Le supposé contentieux de 55 millions de dollars sur le bloc gazier Yakaar-Teranga est contesté par l’ancien directeur général de Petrosen, Alioune Guèye. Dans une tribune, il répond aux déclarations du Premier ministre Ahmadou Al Amine Lô sur le retrait de Kosmos Energy.
Alioune Guèye soutient que cette somme ne correspond pas à une créance de l’État. Il affirme que les travaux prévus par le contrat ont été exécutés et que plus de 300 millions de dollars ont déjà été investis sur le bloc. Il rejette aussi l’idée d’un effacement par Petrosen d’une dette de la compagnie américaine, estimant que l’accord de retrait a maintenu les droits de l’État.
La controverse autour des 55 millions est également au cœur de la réponse d’Alioune Guèye. Il conteste la lecture donnée par le Premier ministre à une lettre datée du 1er juin, signée par le ministre sortant de l’Énergie. Selon lui, ce courrier ne constate pas un « manquement grave », mais traduit plutôt un désaccord sur la qualification juridique de la somme.
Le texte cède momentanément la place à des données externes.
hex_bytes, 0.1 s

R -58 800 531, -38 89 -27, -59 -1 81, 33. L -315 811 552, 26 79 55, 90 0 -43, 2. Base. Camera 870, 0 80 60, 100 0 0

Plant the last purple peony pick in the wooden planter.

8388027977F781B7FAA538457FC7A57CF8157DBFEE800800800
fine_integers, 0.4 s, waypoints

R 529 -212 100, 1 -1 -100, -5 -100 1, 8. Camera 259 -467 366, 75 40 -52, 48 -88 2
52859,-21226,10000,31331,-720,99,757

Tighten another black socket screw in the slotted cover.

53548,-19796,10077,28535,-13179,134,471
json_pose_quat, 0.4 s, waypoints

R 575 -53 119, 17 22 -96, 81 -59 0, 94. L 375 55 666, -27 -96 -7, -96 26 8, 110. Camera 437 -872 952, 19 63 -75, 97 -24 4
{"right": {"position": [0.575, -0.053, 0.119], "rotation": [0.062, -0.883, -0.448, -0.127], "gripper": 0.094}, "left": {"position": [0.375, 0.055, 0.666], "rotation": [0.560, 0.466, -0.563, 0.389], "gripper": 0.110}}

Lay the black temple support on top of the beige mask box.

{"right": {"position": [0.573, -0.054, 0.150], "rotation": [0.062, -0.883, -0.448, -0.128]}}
Cette tribune a été relayée par Senegal7.
Le retrait de Kosmos intervient alors que la compagnie détient 90 % de Yakaar-Teranga, contre 10 % pour Petrosen, et que son permis doit expirer en juillet 2026. Le ministre de l’Énergie, Birame Souleye Diop, a annoncé la volonté de l’État de nationaliser le projet afin de donner la priorité à l’approvisionnement du marché domestique. Cette perspective donne à la controverse financière une portée plus large : elle porte aussi sur le contrôle d’un projet gazier stratégique et sur les conditions de sa reprise par l’État.
Alioune Guèye interroge par ailleurs le gouvernement sur l’absence de mise en demeure adressée à Kosmos Energy et sur l’éventuel appel d’une garantie prévue dans le contrat.
Alioune Guèye se dit prêt à répondre.